Well yes, to an extent an electronic voting machine's complexity is going to make it more prone to hacking. Such is the nature of complex electronic devices compared to say printed paper ballots.

Let us not forget the reason electronic machines were pushed, was that the paper ballot's in florida were, apparently, too complex for everyone to figure out consistently, and thus the push for a touch screen based system. At any rate, I'm not a crusader for electronic voting machines. A simple paper ballot works. It is also very difficult to introduce fraud in a massive scale into such a system.

You can, if you want, consider my post a, if your going to go electronic then you need to make sure you do it carefully, and in a well thought and publically reviewed manner. You point out a fairly unlikely way to monitor an election and that is to try to monitor the RF generated.

Basically, with any design that you want to be publically trusted, I see no reason that you could not lease a copy of the the system to people in the public for review by independent groups. The hardware does need to be kept track of though, and the official seals should be removed from it. You should also probably deface the plastic with a dremel or something and etch in something like "not valid for an actual election." to any machines leased out for review.

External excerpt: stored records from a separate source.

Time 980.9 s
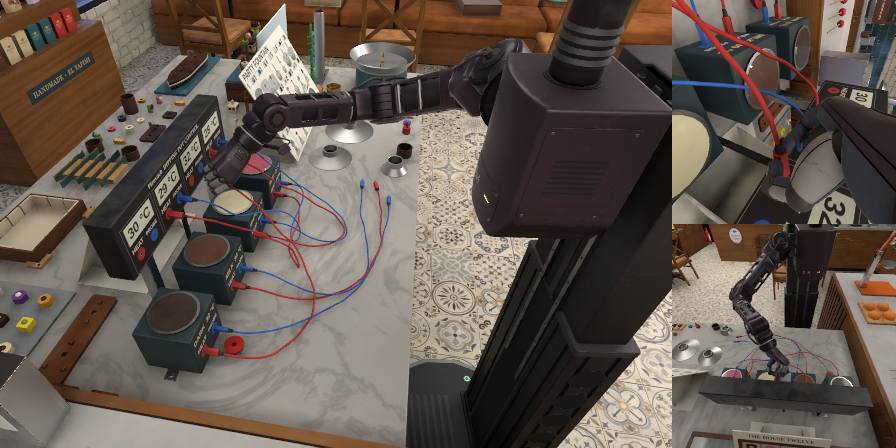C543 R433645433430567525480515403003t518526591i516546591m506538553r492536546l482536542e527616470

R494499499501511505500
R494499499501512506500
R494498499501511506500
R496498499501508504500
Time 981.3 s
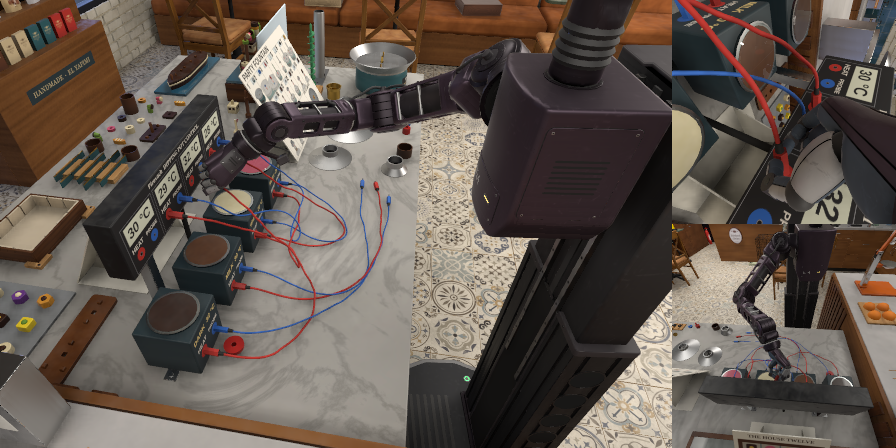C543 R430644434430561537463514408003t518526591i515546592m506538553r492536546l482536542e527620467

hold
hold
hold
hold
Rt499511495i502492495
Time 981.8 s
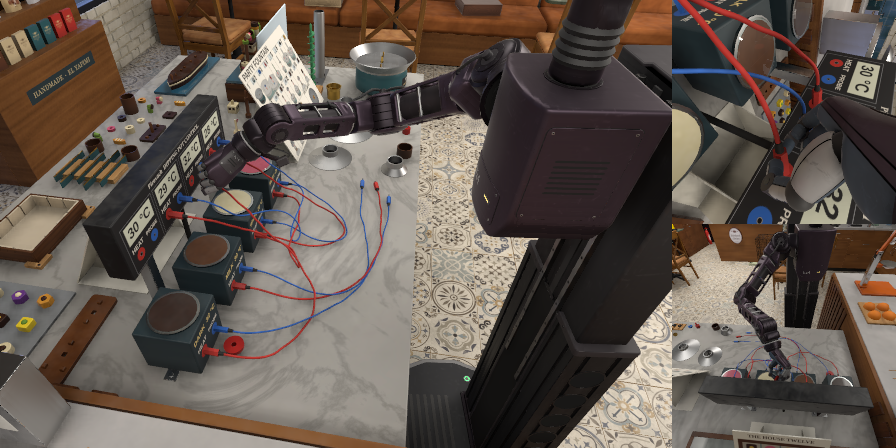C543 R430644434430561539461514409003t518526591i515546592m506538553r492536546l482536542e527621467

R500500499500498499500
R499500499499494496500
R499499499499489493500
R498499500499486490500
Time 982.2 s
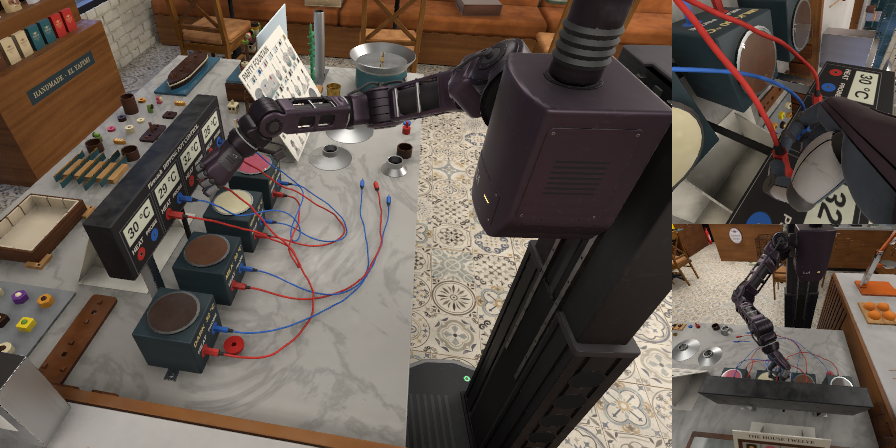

The best security is usually involves layers. Sometimes little things enhance security and sometimes big things. Careful design and appropriate shielding can likely make picking up anything via the recording of radio frequency emissions next to impossible. The careful use of cryptography can make the running of code that was not signed by a central authority very difficult. The allowance of independent review of the systems can expose problems which can then be fixed in the next version of the system. [This includes the issue of making sure the voter order cannot be determined by the paper trail that someone else mentioned.]

All in all though, I think most people can agree, that if your going to trust the future of our country to it, you need to do far better than they have done with what is available now. Just the use of printers, and at least spot checking the results by hand of any places where the exit polling differs from what is reported signficantly brings us a long way, but I'm of the opinion that if your going to go electronic you should do it right, such that at least the majority of the experts in the area agree that it is done right. We are certainly not there yet, but hopefully we will move in that direction, since I rather doubt we will go back to a pure non electronic paper only ballot anytime soon.

Finally, I encourage review of the rest of the voting process. It does little good to have the results of one machine tabulated correctly, if somehow that result is not correctly and verifiably added to the tally.